I’m hoping that giving it a clear name can help us have productive conversations about it. There’s so much more to figure out about how to use these tools as effectively as possible.
Tags: ai, generative-ai, llms, ai-assisted-programming, ai-agents, coding-agents
AI Summary and Description: Yes
**Summary:** The text delves into the concept of coding agents, particularly focusing on tools like Anthropic’s Claude Code and OpenAI’s Codex CLI, emphasizing their potential and risks in producing working code. With an increasing reliance on AI for development, understanding how to leverage such agents through effective design and security measures becomes crucial for professionals in software development and AI security.
**Detailed Description:**
The article discusses the transformative impact of advanced coding agents powered by Large Language Models (LLMs) on programming practices. It highlights key aspects of utilizing these agents while addressing the associated risks and necessary safeguards.
– **Key Innovations:**
– **Coding Agents:** Tools like Claude Code and Codex CLI can directly execute and evaluate code, making them versatile for problem-solving.
– **Agentic Loops:** A novel skill where coding agents are designed to iterate through a problem-solving process, refining their approach based on achieved outcomes.
– **Risks of Coding Agents:**
– **Poor Decision Making:** Agents can inadvertently execute harmful commands or fall victim to prompt injection attacks.
– **Dangerous YOLO Mode:** The concept of YOLO mode allows agents to run commands with minimal supervision, which can lead to:
– Bad shell commands causing data loss.
– Exfiltration attacks targeting sensitive files.
– Using the user’s machine as a proxy for further attacks.
– **Mitigation Strategies:**
– **Secure Sandbox Environments:** Running coding agents in restricted settings can limit their access to harmful commands and sensitive data.
– **Tightly Scoped Credentials:** When credentials are necessary, using them only in test environments with budget limits is recommended.
– **External Computing Resources:** Utilizing platforms like GitHub Codespaces or other container environments can mitigate risk while enabling coding agent functionalities.
– **Design Considerations:**
– **Tool Selection:** Choosing appropriate tools and commands for coding agents enhances their efficacy.
– **Scope of Credentials:** Limiting credential access to the least privilege necessary is essential for maintaining security.

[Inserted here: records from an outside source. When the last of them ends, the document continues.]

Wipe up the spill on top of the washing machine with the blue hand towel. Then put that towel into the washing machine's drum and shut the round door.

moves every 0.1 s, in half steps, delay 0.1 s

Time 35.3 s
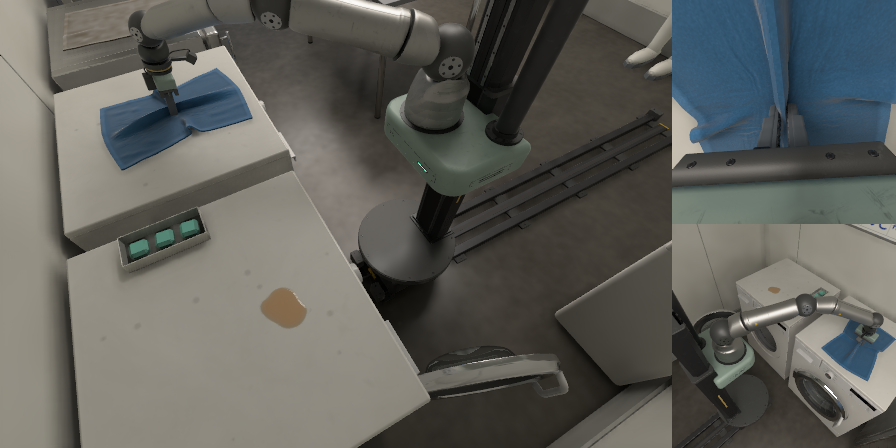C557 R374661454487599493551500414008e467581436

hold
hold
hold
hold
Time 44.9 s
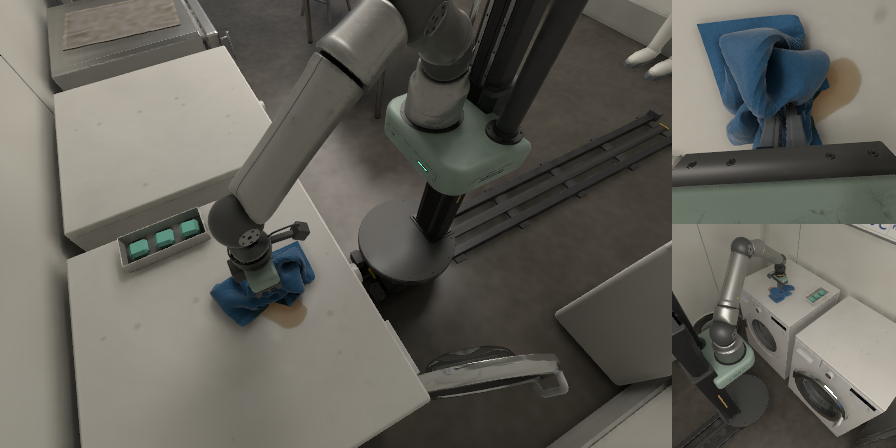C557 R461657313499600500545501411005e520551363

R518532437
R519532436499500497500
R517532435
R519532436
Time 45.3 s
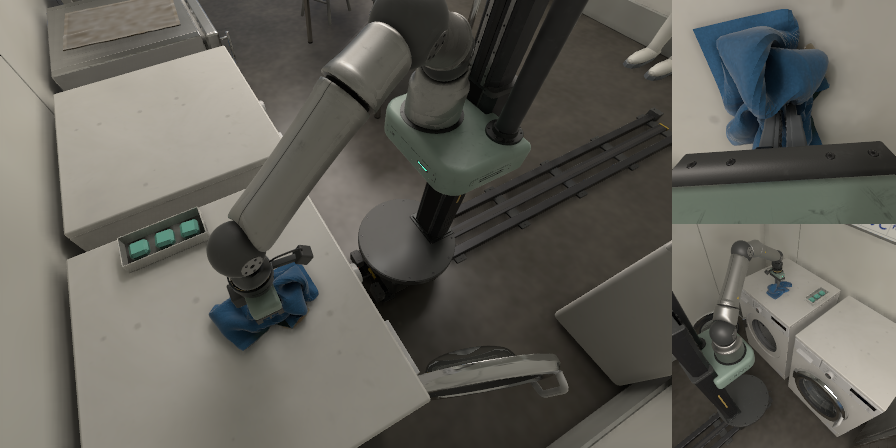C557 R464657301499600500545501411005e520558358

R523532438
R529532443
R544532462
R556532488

– **Situations for Implementation:**
– Problems with clear success metrics.
– Potential for iterative trial-and-error solutions, such as debugging, performance optimization, and dependency management.
– **Future Implications:**
– The concept of designing agentic loops is emerging, given the infancy of these tools (e.g., Claude Code was released in February 2025). The ongoing development will require professionals to adapt and innovate in their use of AI tools.
Overall, the text serves as a rich foundation for security and compliance professionals to consider the challenges and opportunities presented by LLM-powered coding agents in software security and AI governance. Understanding the balance between functionality and risk management is key to leveraging these emerging technologies effectively.